Маша вошла, чувствуя себя очень неловко.

— Добро пожаловать, Тараторка, — Маликульмульк указал ей на стул, а сам по привычке шлепнулся в уютное свое кресло.

— Так вот как вы тут устроились, — сказала Маша, садясь. И сразу приступила к делу: — Иван Андреич, что я сегодня сказала не так?

— Оставь беспокойство, Тараторка, — отвечал Маликульмульк, ерзая в кресле и стараясь поболее запахнуться в архалук, чтобы не вершка голого тела не светилось. — Просто старшие больше знали про эту историю, а ты не знала ничего. Тебе и не надо было знать.

— Отчего? Отчего от меня все скрывают? Я давно не дитя! Это только кажется, будто я дитя! — заговорила девочка бурно и страстно. — Я люблю птиц — и что же? Вон тетушка Марья Никаноровна своего попугая любит — и что, она дитя? Да ей восемьдесят шесть лет!
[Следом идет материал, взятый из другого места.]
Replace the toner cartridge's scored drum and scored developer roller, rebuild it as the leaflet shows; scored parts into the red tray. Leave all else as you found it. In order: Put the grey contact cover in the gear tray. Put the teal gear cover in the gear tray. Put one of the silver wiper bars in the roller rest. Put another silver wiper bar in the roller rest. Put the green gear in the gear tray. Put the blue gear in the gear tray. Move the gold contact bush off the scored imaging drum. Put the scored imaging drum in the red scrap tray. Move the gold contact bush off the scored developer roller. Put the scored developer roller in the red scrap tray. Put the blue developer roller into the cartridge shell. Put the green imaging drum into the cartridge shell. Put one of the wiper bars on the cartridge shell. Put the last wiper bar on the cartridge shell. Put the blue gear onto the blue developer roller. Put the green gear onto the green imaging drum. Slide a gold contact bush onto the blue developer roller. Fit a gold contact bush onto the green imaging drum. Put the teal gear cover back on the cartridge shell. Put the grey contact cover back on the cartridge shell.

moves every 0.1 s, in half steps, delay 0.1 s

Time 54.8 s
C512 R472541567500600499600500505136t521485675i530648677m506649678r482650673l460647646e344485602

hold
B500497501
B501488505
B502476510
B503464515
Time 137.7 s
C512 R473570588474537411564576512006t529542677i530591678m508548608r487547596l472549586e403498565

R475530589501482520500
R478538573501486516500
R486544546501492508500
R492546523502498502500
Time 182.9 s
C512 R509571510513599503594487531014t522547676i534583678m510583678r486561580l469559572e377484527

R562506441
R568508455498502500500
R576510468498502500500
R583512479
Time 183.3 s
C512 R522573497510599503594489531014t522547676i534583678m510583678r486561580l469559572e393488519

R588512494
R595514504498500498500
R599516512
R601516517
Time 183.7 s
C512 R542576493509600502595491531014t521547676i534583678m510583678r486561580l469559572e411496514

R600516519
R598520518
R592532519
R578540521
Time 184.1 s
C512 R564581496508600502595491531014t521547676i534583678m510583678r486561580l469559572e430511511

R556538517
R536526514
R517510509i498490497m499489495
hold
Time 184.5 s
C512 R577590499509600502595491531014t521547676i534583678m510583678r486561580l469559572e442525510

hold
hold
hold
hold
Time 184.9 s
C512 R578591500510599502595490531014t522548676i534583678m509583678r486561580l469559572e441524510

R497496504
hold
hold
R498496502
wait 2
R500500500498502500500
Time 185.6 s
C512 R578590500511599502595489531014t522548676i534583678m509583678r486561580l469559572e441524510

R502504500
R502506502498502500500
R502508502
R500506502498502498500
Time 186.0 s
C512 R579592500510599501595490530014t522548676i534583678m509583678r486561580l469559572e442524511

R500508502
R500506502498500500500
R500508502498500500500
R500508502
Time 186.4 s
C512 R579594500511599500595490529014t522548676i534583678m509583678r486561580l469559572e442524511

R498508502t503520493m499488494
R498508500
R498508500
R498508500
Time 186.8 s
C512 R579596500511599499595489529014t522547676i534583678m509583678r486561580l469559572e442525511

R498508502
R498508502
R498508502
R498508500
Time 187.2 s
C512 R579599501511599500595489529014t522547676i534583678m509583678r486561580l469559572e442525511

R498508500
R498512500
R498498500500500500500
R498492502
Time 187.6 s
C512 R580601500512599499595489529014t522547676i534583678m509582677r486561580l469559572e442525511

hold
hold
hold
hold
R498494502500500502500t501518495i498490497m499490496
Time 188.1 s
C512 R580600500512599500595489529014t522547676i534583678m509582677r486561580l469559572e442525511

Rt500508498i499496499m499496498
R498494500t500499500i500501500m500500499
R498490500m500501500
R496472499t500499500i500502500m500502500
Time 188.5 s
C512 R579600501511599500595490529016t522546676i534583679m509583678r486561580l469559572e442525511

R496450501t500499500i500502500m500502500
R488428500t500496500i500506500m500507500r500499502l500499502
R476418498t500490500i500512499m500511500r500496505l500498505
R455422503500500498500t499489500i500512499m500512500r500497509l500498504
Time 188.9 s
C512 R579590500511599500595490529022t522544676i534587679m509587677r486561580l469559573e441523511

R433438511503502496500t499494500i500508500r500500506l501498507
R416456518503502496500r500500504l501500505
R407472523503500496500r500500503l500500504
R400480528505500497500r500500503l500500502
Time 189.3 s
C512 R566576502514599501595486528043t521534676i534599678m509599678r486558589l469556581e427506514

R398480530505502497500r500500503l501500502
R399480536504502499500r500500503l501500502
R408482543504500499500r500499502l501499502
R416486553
Это потому, что я маленькая, ниже всех, я вровень только с Сашей, а Павлуша уж выше меня. Ну, так что же?

Она сказала правду — Маликульмульк сам видел, как она мерялась ростом с младшими Голицыными, и даже знал, который из дверных косяков они дружно попортили своими зарубками.

— Я и книжки читаю, которые полагаются взрослым девицам! — продолжала обиженная Тараторка. — Вон Екатерина Николаевна «Аониды» читала — и я тоже! И сочинения господина Карамзина! И «Московский журнал!» И стихов я больше знаю, чем все!..

— Вот только не надо стихов! — испуганно воскликнул Маликульмульк.